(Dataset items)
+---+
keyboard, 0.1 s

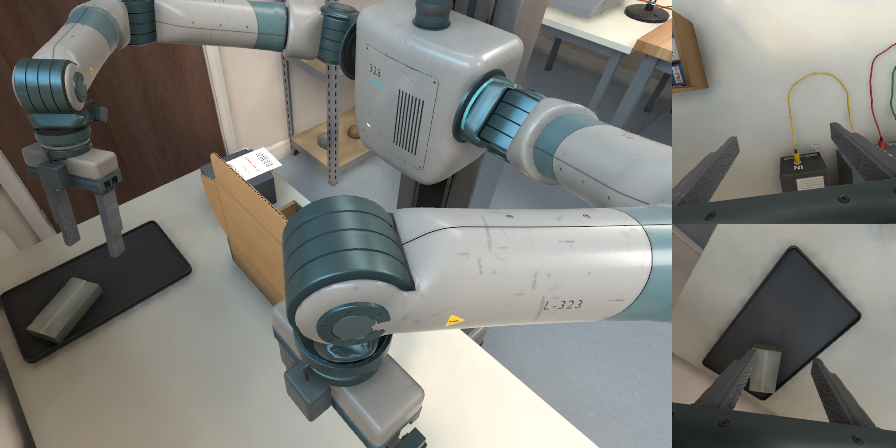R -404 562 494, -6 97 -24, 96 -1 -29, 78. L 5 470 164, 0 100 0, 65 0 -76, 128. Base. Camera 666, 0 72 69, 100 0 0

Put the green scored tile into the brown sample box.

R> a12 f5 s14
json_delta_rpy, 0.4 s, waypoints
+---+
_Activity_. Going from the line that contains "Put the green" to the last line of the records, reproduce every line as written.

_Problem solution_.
Put the green scored tile into the brown sample box.

R> a12 f5 s14
json_delta_rpy, 0.4 s, waypoints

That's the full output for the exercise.